To develop and test the algorithm, Lu and colleagues used data from the screening radiography arm of the PLCO (n = 52,320), a community-based cohort of asymptomatic nonsmokers and smokers aged 55 to 74 years. Participants were enrolled at 10 US sites from November 1993 through July 2001. For external testing, the researchers analyzed data from the screening radiography arm of the NLST (n = 5493), a community cohort of heavy smokers aged 55 to 74 years who were enrolled at 21 US sites from August 2002 through April 2004.
The researchers used data from 41,856 PLCO participants to train the system. They then tested the algorithm on the remaining 10,464 PLCO participants and the 5493 NLST participants.
Among participants from the PLCO test group, the mean age was 62.4 years, 5405 (51.6%) were men, and 86.5% were white. Among the 5493 participants from the NLST, the mean age was 61.7 years, 3037 (55.3%) were men, and 92.9% were white.
Data were analyzed for all-cause mortality, the primary endpoint, and for cause-specific mortality from January 2018 to May 2019.
After adjusting for radiologists’ findings and other risk factors, including age, sex, and comorbidities, PLCO participants in the highest quintile for CXR score had nearly a fivefold higher risk for death compared with those in the lowest quintile (adjusted hazard ratio [aHR], 4.8; 95% CI, 3.6 – 6.4, P ≤ .001). The risk was sevenfold higher for those in the NLST (aHR, 7.0; 95% CI, 4.0 – 12.1, P ≤ .001).
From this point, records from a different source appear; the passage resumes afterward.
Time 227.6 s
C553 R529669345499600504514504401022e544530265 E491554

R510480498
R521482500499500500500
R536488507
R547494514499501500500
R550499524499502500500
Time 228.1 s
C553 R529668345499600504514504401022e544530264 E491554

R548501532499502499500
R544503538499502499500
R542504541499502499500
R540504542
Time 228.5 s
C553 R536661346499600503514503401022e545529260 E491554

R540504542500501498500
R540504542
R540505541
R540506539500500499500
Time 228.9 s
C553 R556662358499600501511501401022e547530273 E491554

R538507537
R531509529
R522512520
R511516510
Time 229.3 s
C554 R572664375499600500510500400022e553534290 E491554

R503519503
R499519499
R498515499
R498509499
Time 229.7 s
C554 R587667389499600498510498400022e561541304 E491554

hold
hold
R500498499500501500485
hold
The authors note that the CXR-score is also significantly associated with cause-specific deaths in both test populations. Specifically, for lung cancer death, the aHR was 11.1 for in the highest-score quintile vs the lowest quintiles in the PLCO and 8.4 in the NLST. For cardiovascular death, the aHR was 3.6 and 47.8 in the PLCO and te NLST, respectively. For respiratory deaths, the aHR was 27.5 and 31.9.
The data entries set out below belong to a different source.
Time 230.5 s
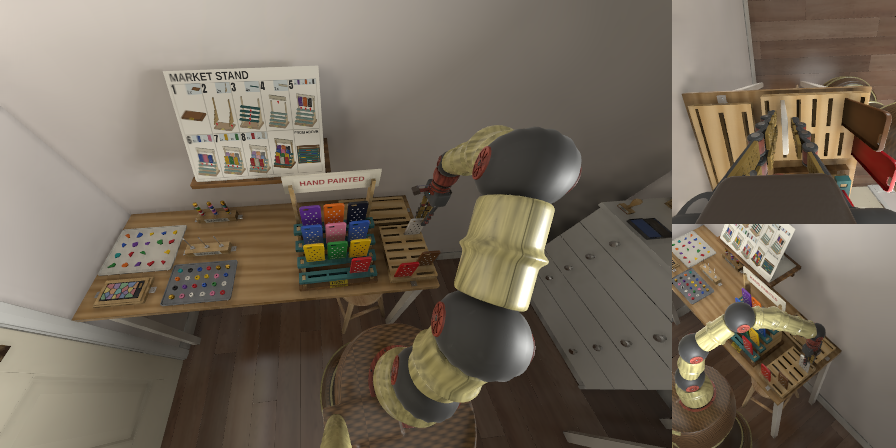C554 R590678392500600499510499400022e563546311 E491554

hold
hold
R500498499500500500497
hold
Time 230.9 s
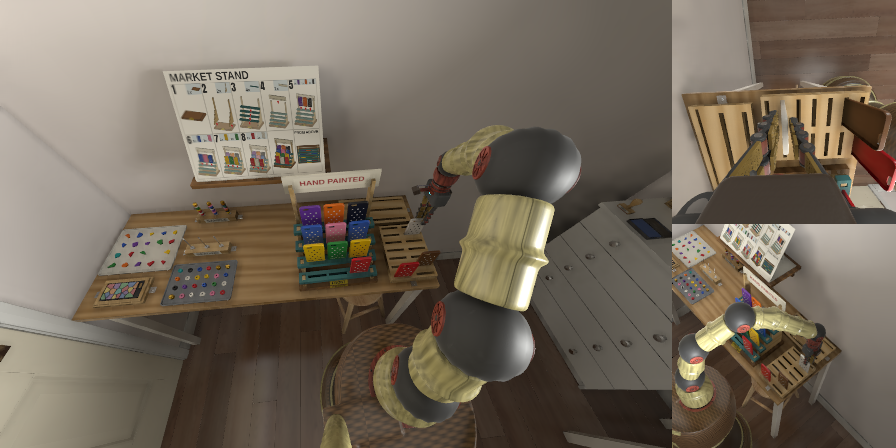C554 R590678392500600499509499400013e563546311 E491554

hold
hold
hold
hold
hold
The authors caution that the system was tested among mainly white, asymptomatic persons aged 55 to 74 years for whom screening posterior-anterior chest radiographs were available and that its prognostic value needs to be assessed in other demographic groups.
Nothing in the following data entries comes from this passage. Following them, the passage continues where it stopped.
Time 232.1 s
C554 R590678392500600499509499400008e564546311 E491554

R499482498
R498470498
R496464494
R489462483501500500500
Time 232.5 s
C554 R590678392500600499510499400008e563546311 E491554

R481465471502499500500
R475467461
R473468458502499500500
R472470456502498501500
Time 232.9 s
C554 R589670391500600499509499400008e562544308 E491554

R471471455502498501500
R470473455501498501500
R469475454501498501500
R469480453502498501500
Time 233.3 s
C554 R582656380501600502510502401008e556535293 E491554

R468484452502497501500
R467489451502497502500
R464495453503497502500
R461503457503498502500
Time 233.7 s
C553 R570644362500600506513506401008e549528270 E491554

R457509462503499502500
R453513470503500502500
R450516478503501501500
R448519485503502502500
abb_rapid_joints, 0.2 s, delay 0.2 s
“Study findings by Lu et al highlight one of the allures of deep learning: the prospect of identifying patients at risk for adverse outcomes and then trying to avoid that adverse outcome,” write Surafel Tsega, MD, of Icahn School of Medicine at Mount Sinai in New York City, and Hyung J. Cho, MD, of New York City Health and Hospitals, in an invited commentary.
They warn, however, of a gap between AI-aided prediction and real-life prevention. “[W]hat use is this prediction if we do not yet know what to do with this information? What is a worthy preventive strategy?” they ask. In their view, the study by Lu and colleagues highlights “the gulf between developing a scientifically sound algorithm and its use in any meaningful real-world applications.”
While acknowledging that deep learning could improve clinical judgment and care, hyperbole surrounding the potential of AI “should be tempered by the reality that the technology we have thus far is not nearly as ambitious,” the commentators write. Preventing adverse outcomes through AI remains, therefore, a distant possibility.
“We should not simply be intoxicated by the idea of what we can do but must be clear-headed about what is worth knowing and is worth doing,” they write.
The Novidia Corporation Academic Program donated a graphics processing unit as an unrestricted gift. Lu reported research funding to his institution from Kowa Company Limited and MedImmune and personal financial support from PQ Bypass, the American Heart Association, Precision Medicine Institute, and the Harvard University Center for AIDS Research outside the submitted work. Coauthors also reported various financial ties to private and nonprivate entities. Tsega and Cho have disclosed no relevant financial relationships.